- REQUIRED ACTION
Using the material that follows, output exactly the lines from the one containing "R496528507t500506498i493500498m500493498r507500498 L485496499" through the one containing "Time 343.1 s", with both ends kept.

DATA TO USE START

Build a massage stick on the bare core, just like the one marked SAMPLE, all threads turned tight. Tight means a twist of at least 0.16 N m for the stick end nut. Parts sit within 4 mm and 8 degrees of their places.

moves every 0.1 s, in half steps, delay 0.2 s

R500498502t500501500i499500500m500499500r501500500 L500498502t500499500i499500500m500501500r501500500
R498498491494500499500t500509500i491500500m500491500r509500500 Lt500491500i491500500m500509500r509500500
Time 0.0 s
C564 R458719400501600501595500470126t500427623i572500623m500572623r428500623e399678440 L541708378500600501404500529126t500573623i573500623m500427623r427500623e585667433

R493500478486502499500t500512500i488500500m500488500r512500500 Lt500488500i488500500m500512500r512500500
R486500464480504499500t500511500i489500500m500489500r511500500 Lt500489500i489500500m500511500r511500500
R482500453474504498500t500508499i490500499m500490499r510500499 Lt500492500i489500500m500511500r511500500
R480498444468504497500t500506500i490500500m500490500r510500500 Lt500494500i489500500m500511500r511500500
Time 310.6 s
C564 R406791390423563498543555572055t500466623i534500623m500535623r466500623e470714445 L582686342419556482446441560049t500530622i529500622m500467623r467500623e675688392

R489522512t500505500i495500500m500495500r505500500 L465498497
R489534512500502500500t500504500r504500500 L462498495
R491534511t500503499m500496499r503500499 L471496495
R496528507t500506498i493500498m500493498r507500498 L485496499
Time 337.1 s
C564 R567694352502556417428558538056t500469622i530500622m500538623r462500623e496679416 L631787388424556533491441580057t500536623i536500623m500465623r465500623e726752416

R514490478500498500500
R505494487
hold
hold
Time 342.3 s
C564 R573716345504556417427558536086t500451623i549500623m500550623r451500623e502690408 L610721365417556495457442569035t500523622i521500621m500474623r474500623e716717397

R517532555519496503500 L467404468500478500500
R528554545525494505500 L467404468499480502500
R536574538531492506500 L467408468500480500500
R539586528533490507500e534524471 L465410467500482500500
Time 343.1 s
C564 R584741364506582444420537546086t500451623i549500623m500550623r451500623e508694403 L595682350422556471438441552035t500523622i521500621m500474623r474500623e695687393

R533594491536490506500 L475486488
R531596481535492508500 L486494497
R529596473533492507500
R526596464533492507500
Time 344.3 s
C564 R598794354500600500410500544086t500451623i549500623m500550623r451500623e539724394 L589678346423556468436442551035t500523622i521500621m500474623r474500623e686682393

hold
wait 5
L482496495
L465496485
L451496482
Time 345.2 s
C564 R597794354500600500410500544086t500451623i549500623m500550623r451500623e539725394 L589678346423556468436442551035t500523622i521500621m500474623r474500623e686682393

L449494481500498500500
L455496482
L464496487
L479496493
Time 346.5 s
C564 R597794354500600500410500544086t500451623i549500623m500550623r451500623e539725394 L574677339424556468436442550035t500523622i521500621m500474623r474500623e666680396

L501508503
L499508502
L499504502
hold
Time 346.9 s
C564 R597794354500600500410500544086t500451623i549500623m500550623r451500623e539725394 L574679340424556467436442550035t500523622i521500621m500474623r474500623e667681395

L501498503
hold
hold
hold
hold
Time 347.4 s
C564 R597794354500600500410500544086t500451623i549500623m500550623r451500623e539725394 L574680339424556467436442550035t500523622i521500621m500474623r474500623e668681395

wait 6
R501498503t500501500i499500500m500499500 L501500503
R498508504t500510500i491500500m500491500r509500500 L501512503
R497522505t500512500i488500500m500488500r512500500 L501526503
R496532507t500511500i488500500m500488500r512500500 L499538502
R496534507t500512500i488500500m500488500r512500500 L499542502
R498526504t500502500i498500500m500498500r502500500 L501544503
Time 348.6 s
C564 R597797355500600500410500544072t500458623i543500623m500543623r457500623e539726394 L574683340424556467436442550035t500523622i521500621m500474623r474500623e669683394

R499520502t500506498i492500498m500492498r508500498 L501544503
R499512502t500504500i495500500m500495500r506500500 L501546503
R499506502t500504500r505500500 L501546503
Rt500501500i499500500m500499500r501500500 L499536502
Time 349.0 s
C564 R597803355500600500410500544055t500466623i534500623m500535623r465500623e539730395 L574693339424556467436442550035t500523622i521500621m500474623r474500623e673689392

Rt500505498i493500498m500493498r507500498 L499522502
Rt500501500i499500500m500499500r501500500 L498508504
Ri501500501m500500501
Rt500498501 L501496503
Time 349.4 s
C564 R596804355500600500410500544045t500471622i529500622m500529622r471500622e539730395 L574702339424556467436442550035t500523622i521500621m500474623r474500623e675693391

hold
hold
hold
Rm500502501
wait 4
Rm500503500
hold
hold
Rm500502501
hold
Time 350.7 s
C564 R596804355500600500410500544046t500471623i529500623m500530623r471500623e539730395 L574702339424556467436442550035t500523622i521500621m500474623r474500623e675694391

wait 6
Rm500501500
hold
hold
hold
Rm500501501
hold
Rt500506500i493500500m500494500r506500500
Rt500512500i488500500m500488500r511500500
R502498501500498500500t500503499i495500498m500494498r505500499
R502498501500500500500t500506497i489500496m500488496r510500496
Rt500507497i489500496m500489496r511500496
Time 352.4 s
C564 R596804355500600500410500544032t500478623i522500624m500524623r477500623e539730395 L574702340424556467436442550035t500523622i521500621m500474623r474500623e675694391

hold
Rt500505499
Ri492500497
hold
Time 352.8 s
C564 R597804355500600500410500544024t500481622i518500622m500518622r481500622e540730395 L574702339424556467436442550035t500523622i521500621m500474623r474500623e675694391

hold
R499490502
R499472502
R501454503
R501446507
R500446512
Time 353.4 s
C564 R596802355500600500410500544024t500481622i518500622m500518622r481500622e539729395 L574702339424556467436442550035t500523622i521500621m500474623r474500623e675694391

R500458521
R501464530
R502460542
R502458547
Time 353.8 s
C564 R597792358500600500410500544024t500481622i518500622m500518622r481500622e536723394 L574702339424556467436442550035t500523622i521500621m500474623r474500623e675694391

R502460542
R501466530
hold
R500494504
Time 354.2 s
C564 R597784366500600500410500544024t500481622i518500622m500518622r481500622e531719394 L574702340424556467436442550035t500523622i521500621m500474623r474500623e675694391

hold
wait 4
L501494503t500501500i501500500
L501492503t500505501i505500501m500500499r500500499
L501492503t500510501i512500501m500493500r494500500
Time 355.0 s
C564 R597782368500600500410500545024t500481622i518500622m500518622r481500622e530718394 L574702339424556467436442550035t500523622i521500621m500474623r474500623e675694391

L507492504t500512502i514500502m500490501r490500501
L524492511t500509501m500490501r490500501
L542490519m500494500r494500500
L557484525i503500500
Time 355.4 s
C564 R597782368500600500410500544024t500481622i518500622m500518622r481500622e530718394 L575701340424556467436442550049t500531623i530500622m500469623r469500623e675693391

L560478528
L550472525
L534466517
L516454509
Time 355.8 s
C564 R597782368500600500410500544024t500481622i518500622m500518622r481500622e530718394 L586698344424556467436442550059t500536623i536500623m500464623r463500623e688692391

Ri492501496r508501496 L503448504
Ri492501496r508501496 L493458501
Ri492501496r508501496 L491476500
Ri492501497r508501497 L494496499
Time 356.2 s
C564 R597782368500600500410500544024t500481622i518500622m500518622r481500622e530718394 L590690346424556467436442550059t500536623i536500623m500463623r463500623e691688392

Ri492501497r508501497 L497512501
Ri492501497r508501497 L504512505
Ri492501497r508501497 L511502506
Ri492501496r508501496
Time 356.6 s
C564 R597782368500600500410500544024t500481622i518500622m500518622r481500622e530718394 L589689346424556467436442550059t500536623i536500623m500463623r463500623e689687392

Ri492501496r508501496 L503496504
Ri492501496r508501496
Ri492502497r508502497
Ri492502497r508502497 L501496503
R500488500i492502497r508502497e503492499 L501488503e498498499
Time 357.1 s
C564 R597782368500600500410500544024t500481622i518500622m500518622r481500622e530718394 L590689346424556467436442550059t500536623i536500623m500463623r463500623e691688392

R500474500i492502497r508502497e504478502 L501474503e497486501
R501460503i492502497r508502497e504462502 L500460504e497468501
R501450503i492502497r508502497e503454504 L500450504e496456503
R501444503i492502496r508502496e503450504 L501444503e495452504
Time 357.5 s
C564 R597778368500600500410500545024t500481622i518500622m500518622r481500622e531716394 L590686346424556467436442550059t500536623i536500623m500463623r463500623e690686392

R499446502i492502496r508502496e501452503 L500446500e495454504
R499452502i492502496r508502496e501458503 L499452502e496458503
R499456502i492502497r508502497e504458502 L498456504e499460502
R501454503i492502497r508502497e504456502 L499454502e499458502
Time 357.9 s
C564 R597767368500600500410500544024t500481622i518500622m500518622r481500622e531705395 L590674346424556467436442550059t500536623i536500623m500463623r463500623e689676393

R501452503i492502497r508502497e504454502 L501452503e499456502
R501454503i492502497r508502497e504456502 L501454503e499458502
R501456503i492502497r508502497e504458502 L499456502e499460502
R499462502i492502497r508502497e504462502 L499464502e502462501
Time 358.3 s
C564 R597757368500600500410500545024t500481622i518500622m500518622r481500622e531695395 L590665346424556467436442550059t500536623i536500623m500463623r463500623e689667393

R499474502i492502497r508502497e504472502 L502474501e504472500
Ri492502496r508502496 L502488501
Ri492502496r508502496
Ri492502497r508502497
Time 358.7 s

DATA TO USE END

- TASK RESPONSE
R496528507t500506498i493500498m500493498r507500498 L485496499
Time 337.1 s
C564 R567694352502556417428558538056t500469622i530500622m500538623r462500623e496679416 L631787388424556533491441580057t500536623i536500623m500465623r465500623e726752416

R514490478500498500500
R505494487
hold
hold
Time 342.3 s
C564 R573716345504556417427558536086t500451623i549500623m500550623r451500623e502690408 L610721365417556495457442569035t500523622i521500621m500474623r474500623e716717397

R517532555519496503500 L467404468500478500500
R528554545525494505500 L467404468499480502500
R536574538531492506500 L467408468500480500500
R539586528533490507500e534524471 L465410467500482500500
Time 343.1 s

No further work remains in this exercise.